Uh oh. I set out to write a post about Spellcheck and Autocorrect – you’ll notice that I’ve split them up and given them capitals – and now here I am telling you how to live – which is exactly what I’m against.
But I get into conversation with people younger than I am – everybody’s younger than I am; I’m talking about “young people” in the conventional sense – and I get the impression that they think the future’s something given to us. Or lately, taken away from us via the cancellation of a certain trade deal that I can’t quite bring myself to mention.
Gimme a break. Your future’s your own. So’s your ambition. If you’re looking for an answer, or an original idea, or an opening sentence, or a story to tell, or perhaps another warthog to share your life with, you won’t find it in the software.
So trust yourself! Get out there and wiggle!
*win*
In the UK, 7% of people do this, and a woman was speaking very fast about banning it. Was it eating meat? Drinking out of plastic bottles? Something worse? Keeping pets? Murdering people? No fewer than twenty prime ministers... Oh, politics.
They were talking about private education. People pay money to have their children educated at Public Schools, which are of course private schools. Baby prime ministers get sent off to Eton. State-funded education is provided for free, but people pay to go private. Shouldn't be allowed, said the woman.

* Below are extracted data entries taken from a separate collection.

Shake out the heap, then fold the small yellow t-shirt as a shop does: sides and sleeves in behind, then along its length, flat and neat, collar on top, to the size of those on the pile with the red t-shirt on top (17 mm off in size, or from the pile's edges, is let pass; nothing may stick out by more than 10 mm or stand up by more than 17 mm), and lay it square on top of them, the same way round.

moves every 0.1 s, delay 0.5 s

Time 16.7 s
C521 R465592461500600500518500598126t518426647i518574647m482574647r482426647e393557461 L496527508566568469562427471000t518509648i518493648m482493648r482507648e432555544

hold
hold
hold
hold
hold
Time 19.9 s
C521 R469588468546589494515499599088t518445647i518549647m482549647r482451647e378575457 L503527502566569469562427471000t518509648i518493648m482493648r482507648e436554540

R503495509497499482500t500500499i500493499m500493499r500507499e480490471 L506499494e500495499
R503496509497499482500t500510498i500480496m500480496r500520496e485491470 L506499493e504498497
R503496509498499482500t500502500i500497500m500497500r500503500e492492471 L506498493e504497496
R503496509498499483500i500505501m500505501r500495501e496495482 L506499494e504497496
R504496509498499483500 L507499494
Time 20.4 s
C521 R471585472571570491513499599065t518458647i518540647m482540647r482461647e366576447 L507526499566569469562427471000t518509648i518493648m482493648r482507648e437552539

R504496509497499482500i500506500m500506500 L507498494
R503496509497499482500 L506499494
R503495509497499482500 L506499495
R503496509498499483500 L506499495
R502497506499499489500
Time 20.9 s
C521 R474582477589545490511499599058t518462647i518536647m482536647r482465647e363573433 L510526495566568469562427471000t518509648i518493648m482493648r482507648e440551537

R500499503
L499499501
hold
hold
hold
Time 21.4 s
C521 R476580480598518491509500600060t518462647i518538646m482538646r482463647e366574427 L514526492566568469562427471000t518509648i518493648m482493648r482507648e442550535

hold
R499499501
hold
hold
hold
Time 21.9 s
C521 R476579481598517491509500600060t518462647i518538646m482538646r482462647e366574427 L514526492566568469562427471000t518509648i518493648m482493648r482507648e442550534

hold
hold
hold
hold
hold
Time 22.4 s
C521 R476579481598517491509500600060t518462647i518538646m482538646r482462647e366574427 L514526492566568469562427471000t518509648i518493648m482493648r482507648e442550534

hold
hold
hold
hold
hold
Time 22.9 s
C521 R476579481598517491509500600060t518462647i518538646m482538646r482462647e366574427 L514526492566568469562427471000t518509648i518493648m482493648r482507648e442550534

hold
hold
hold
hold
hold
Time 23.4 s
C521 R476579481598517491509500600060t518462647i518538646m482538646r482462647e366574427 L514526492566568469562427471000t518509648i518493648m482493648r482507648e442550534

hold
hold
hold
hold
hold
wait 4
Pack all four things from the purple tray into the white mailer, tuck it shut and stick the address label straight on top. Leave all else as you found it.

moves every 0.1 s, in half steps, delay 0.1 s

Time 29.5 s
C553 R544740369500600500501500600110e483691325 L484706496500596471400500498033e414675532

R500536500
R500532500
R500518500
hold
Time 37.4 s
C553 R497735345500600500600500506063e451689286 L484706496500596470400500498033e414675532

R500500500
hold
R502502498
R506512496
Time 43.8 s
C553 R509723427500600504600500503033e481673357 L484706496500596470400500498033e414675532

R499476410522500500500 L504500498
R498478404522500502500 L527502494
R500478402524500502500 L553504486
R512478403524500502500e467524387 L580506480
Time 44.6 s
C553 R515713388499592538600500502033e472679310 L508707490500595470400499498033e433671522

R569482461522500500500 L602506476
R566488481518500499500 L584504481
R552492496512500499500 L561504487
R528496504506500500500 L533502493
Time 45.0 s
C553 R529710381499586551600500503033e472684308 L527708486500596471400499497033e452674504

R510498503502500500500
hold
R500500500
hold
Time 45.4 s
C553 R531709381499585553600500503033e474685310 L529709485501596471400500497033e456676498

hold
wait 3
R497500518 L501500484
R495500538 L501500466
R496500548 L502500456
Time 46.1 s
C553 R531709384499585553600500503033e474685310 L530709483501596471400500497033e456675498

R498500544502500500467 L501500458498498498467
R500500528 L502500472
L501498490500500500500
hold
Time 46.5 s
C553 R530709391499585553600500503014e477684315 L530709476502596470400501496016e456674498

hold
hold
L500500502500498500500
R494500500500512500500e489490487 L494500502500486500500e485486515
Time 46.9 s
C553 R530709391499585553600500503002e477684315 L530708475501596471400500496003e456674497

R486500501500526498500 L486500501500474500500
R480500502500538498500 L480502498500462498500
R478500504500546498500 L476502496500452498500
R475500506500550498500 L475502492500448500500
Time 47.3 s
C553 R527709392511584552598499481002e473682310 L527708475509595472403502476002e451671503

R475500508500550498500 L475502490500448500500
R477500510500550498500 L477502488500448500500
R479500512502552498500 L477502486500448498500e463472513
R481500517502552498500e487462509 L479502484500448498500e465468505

Seems to me that simple ideals like "freedom of choice" are quite complicated in practice. There are arguments both ways on this one, but "We don't like people doing this, so we're going to legislate to ban it" is problematic, surely? Doubly so in this case, where the private-school teachers (and the children) might go overseas rather than bring their magic to the state system.
Yeah, and then my radio started talking about - you know, the other thing. Somebody who wasn't prime minister (yet) hadn't said that he wouldn't do something, so a group of MPs had tabled an amendment to stop him doing it. Uh huh.
My radio eavesdrops on a world where the first instinct is to stop things happening. Not sure what kind of an -ist this makes me, but I'm really not sure that I live there any more.
In other news, we went to a party the other night. It was so-so, fun in some ways, not in others, and we voted by a narrow margin to leave. We went out to the entrance lobby, and then one of us said "We can't just walk out the door!" Somebody else suggested the back door, and then the idea came up that we could climb out of an upstairs window. "I'm not going to let us jump off the roof!" said somebody.
Our hosts were standing right there, watching us. By this time, they'd stopped urging us back into the party, and were clearly just waiting for us to leave.
There had been talk of us taking food and drink with us, and continuing the party outside. But that obviously wasn't going to happen.
"We could stay!" one of us said. "Let's vote on it again!" she added.
And we're still there, talking about staying or leaving, doing neither, stuck.